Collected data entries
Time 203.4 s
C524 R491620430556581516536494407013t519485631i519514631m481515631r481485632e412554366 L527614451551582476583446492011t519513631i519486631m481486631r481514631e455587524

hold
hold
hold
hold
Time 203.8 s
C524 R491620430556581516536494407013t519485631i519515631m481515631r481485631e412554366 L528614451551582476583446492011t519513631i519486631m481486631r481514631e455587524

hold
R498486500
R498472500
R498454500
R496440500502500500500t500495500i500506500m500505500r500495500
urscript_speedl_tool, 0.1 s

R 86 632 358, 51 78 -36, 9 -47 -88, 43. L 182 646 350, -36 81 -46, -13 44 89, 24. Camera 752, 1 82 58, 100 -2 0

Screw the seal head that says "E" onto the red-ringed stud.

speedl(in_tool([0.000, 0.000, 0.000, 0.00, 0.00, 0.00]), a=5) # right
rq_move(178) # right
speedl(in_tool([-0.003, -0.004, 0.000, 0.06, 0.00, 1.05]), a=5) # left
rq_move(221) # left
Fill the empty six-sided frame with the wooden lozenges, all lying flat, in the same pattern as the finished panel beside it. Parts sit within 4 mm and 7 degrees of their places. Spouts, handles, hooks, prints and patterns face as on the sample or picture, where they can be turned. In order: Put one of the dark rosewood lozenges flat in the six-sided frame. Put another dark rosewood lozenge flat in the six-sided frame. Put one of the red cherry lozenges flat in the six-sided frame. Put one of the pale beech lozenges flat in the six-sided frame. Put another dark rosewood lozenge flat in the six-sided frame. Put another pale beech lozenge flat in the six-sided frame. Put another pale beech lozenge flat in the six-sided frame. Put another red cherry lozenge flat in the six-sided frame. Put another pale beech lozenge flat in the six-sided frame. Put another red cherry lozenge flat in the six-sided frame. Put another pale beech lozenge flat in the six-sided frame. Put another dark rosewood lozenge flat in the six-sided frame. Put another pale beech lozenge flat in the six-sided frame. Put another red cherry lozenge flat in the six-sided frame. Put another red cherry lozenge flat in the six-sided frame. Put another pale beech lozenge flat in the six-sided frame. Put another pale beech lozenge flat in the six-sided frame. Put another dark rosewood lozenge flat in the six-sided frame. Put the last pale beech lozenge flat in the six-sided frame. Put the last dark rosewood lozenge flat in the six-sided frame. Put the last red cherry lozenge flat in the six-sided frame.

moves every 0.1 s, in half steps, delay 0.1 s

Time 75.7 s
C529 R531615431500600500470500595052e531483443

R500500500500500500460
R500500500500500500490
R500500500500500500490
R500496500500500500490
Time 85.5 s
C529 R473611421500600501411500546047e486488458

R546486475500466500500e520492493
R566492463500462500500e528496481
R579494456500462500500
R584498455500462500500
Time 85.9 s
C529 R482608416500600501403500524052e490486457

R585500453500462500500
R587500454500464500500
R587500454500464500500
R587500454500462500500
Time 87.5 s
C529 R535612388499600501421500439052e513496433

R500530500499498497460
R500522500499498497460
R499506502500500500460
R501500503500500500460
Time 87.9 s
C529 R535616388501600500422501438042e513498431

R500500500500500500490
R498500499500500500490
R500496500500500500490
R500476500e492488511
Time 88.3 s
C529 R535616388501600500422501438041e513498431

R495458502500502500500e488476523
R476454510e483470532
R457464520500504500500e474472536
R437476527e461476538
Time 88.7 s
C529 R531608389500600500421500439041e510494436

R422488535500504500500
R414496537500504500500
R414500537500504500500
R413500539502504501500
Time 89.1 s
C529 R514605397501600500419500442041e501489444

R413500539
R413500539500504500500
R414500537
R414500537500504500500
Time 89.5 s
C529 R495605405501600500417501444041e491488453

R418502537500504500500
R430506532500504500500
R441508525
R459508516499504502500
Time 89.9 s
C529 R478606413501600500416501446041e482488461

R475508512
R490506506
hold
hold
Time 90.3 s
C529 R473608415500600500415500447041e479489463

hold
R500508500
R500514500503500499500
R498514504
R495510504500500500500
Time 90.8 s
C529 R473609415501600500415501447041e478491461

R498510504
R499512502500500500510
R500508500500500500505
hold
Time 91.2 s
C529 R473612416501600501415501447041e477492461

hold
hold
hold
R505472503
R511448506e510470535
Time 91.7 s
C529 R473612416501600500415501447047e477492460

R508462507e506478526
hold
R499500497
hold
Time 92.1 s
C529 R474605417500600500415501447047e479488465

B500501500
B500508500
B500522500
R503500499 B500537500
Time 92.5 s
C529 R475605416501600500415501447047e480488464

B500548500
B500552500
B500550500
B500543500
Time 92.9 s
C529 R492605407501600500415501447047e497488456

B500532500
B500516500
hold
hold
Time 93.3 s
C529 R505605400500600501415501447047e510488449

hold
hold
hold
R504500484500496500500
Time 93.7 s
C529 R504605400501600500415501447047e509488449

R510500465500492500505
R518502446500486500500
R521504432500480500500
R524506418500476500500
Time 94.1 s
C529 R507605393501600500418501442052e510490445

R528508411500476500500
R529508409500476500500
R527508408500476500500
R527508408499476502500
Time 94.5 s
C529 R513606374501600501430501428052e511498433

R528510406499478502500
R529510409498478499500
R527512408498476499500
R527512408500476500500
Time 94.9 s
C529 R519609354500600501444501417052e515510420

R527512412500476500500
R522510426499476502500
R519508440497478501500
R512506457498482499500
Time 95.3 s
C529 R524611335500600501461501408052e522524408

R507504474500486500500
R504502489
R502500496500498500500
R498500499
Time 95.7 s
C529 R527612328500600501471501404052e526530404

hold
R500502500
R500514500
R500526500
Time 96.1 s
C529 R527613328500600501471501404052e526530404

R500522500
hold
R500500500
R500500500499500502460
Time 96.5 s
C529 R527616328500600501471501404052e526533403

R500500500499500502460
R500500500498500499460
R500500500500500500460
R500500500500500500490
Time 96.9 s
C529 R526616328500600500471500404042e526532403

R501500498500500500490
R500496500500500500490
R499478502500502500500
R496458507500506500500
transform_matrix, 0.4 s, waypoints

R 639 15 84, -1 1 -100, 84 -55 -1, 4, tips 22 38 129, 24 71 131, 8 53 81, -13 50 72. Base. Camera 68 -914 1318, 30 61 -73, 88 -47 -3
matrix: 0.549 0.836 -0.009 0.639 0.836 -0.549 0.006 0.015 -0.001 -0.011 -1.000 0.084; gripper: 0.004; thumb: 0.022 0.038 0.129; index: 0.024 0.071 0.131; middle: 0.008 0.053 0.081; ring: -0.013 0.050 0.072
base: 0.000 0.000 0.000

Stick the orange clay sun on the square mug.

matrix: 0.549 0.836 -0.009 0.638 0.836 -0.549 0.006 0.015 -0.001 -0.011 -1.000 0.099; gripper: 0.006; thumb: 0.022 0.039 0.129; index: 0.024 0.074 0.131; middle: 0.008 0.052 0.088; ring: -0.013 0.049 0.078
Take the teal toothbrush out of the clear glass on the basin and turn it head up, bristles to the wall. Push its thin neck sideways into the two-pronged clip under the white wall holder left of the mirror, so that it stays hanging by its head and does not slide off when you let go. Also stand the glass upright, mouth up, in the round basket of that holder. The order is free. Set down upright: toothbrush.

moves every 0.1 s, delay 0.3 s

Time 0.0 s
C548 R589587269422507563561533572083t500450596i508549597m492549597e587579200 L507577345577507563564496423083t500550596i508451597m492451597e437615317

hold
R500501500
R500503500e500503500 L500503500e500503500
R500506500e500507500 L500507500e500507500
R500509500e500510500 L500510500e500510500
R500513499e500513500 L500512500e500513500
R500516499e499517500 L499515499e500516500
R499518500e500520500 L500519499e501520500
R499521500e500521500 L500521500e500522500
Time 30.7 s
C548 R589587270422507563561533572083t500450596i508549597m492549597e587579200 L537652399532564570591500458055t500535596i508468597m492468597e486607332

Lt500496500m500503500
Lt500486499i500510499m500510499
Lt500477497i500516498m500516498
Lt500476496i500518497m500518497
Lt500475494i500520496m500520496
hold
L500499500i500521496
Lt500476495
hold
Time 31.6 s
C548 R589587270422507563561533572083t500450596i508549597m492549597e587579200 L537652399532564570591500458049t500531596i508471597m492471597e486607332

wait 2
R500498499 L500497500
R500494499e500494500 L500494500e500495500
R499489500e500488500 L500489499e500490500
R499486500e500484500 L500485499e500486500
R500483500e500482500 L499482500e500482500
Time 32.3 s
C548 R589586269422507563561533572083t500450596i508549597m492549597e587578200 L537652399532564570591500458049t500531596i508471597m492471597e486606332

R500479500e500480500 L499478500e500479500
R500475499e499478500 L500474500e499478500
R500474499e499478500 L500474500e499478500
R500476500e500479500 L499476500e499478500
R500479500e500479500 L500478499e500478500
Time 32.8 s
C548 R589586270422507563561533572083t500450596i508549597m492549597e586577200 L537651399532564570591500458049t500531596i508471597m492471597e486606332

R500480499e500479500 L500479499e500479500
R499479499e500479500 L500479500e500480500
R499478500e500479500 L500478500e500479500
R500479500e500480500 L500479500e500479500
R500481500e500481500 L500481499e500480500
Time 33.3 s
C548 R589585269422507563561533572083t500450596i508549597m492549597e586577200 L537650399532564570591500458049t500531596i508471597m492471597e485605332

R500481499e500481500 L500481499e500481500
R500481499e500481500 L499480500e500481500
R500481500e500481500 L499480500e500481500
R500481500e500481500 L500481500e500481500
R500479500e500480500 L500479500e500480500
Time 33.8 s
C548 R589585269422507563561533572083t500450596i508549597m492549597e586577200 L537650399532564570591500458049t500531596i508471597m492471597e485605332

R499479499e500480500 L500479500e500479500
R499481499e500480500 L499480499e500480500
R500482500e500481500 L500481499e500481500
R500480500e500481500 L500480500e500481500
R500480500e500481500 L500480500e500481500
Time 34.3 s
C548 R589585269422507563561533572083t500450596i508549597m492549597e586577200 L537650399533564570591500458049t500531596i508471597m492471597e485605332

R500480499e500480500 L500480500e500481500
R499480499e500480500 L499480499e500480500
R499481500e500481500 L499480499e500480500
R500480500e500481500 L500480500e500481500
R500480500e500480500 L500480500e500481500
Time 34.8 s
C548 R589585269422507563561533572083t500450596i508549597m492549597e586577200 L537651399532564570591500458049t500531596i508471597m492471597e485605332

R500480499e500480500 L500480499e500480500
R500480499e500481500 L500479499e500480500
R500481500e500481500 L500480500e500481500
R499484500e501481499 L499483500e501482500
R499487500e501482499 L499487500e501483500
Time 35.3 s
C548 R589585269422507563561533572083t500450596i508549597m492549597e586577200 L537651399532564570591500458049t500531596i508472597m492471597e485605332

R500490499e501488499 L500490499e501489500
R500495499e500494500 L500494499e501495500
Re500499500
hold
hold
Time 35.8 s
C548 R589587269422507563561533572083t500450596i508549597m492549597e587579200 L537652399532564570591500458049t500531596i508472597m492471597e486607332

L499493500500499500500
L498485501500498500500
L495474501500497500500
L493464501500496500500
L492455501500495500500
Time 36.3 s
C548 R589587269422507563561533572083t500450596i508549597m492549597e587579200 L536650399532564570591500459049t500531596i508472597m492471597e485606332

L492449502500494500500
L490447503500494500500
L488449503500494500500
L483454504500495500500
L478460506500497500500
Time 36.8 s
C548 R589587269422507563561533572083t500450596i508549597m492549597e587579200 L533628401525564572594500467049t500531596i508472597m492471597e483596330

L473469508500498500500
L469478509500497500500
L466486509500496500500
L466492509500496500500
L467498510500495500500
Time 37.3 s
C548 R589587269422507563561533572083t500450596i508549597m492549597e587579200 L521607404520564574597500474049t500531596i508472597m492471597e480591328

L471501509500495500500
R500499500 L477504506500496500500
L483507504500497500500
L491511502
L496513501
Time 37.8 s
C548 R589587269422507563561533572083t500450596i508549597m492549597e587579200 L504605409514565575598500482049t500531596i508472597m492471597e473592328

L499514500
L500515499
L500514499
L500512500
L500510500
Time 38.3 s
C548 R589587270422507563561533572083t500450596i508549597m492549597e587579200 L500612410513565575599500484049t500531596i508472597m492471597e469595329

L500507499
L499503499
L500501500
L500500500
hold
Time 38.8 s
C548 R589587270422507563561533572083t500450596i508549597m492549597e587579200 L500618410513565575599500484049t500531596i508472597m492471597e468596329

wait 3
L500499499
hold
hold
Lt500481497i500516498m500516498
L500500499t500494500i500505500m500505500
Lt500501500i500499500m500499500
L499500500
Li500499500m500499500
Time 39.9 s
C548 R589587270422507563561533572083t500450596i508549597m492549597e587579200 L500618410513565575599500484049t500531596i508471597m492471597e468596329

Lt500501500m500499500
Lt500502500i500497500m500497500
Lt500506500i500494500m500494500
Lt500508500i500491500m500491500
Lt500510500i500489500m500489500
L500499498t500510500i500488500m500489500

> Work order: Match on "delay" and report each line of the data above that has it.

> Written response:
moves every 0.1 s, in half steps, delay 0.1 s
moves every 0.1 s, delay 0.3 s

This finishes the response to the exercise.